4. Purify the digestion products immediately as follows, or terminate the reaction
by adding 4 µl 0.5 M EDTA.
5. Prepare spin columns for purification: Add 200 µl Q-Sepharose and 500 µl
equilibration buffer to the column. Spin at 1000 g for 1 min and discard the
flow-through.
6. Again, add 500 µl equilibration buffer, spin at 1000 g for 1 min and discard
the flow-through.
7. Load all of the digested dsRNA on the column and incubate for 5 min at room
temperature.
8. Spin at 1000 g for 1 min and discard the flow-through.
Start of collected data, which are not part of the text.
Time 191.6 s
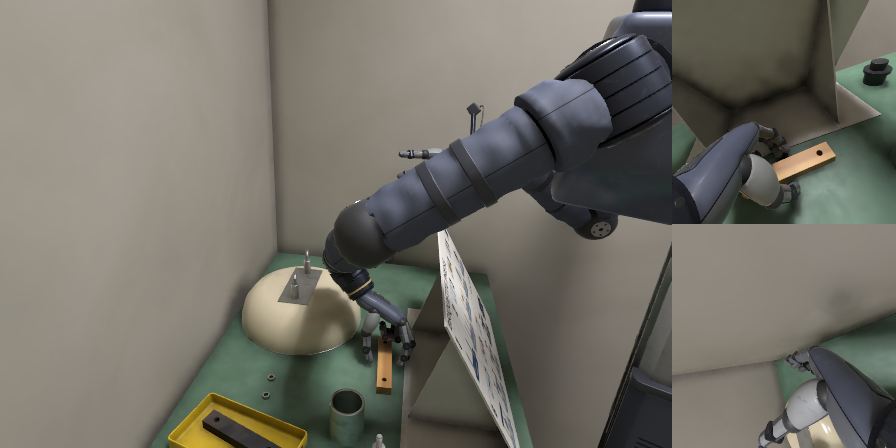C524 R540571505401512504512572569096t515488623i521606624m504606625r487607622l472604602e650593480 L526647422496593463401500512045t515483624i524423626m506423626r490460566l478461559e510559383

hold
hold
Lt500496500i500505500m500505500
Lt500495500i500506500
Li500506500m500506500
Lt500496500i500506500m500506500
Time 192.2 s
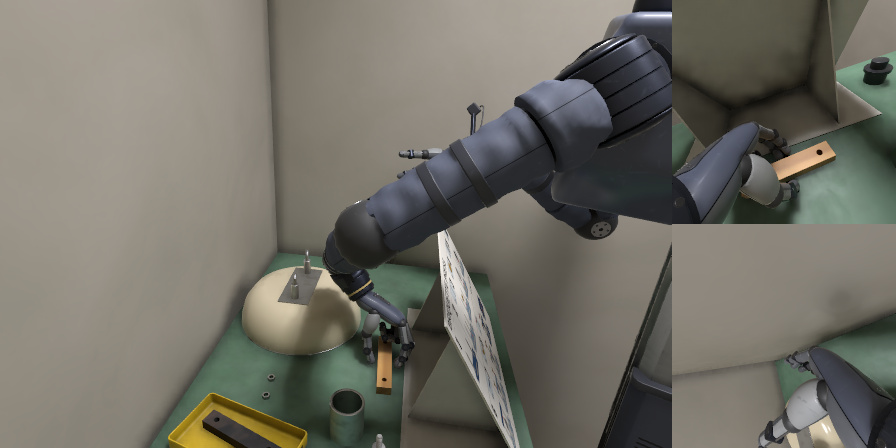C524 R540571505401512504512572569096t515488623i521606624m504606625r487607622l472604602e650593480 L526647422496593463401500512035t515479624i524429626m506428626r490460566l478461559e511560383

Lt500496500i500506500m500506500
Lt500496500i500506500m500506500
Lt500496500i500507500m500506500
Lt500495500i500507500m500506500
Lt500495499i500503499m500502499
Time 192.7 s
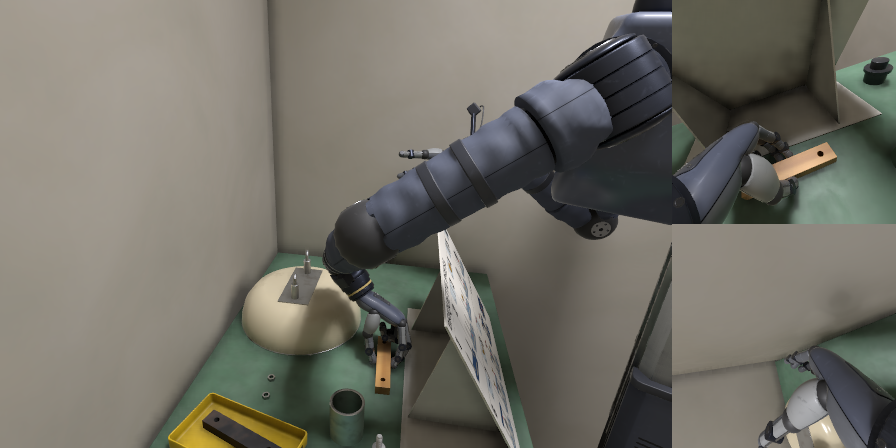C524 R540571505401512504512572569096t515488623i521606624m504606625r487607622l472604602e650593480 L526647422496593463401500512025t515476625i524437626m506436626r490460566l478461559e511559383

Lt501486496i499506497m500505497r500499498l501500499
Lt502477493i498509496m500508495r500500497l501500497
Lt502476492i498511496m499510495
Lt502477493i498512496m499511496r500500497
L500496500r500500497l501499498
9. Add 500 µl wash buffer, spin at 1000 g for 1 min and discard the flow-through.
10. Add 300 µl elution buffer, spin at 1000 g for 1 min and collect the flow-through.
11. Repeat step 10.
12. Add 500 µl isopropanol to the 600 µl eluted esiRNA and vortex. Store on
ice for at least for 30 min.
13. Spin at 16,000 g for 15 min at 4°C. Discard the supernatant, and
wash the pellet twice with cold 70% (v/v) ethanol.
14. Air-dry the esiRNA pellet for 10-15 min at room temperature and dissolve
in 50 µl of 1 x TE buffer.
15. Run a 2-4 µl aliquot on a 4% (v/v) agarose gel, and measure OD260 in order
to quantify the esiRNA concentration (for practical reasons, we typically use
the same factor for quantification of esiRNA as for dsDNA).